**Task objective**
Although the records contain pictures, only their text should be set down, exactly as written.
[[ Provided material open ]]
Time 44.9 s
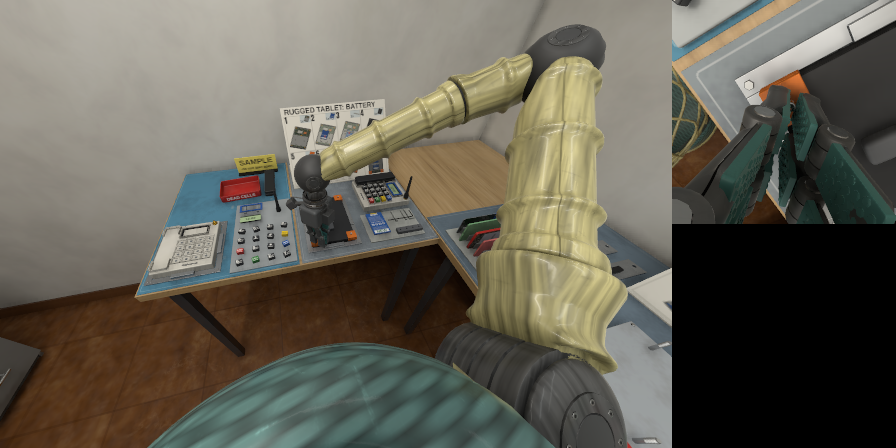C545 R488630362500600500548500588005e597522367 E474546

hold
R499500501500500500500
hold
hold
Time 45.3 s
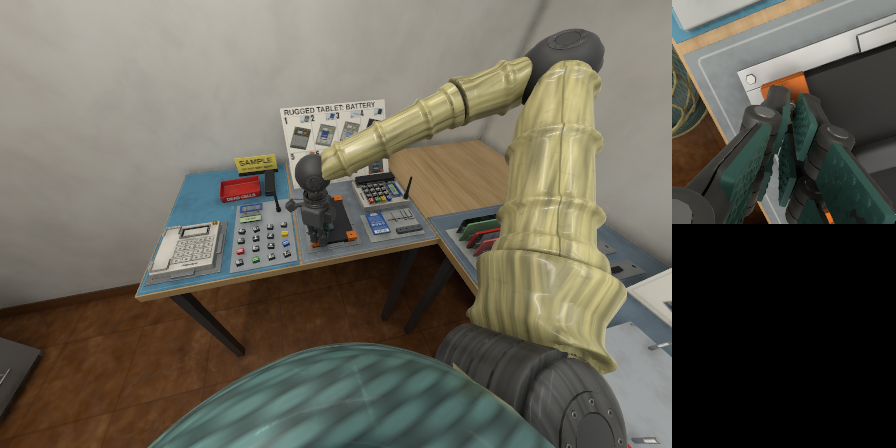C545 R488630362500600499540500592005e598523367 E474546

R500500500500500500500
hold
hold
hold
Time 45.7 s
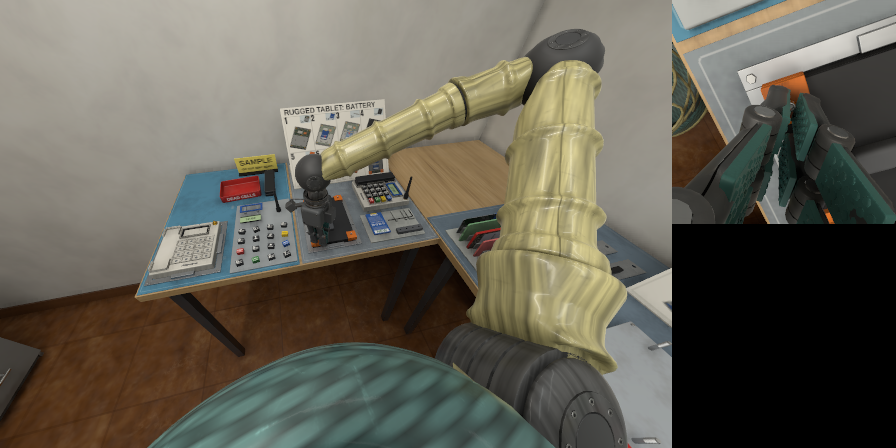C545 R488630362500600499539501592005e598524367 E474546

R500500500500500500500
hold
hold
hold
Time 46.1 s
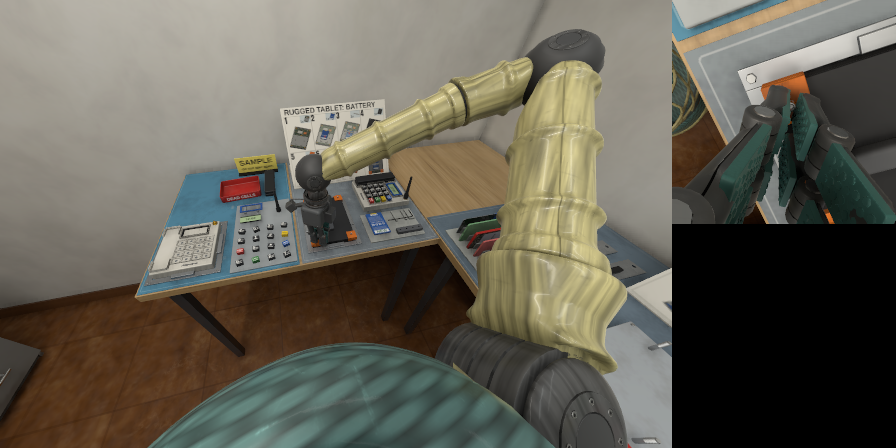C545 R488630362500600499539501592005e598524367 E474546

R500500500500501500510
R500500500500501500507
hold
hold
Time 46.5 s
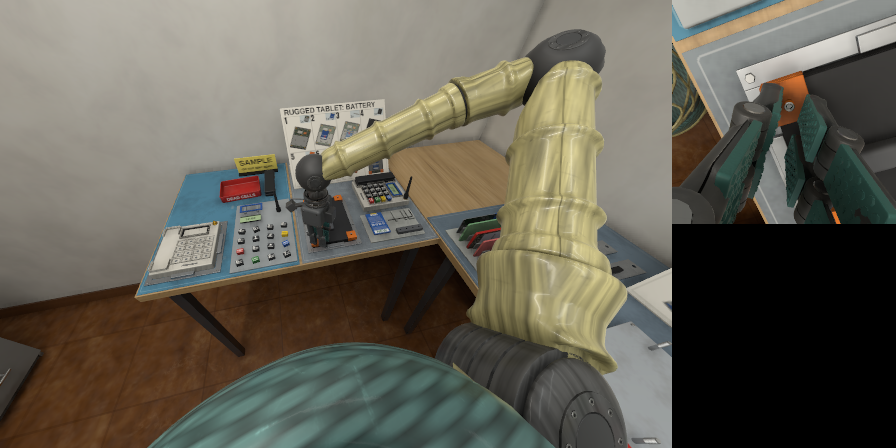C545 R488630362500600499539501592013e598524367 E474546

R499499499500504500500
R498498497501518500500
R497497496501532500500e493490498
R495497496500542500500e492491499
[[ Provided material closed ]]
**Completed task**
Time 44.9 s
C545 R488630362500600500548500588005e597522367 E474546

hold
R499500501500500500500
hold
hold
Time 45.3 s
C545 R488630362500600499540500592005e598523367 E474546

R500500500500500500500
hold
hold
hold
Time 45.7 s
C545 R488630362500600499539501592005e598524367 E474546

R500500500500500500500
hold
hold
hold
Time 46.1 s
C545 R488630362500600499539501592005e598524367 E474546

R500500500500501500510
R500500500500501500507
hold
hold
Time 46.5 s
C545 R488630362500600499539501592013e598524367 E474546

R499499499500504500500
R498498497501518500500
R497497496501532500500e493490498
R495497496500542500500e492491499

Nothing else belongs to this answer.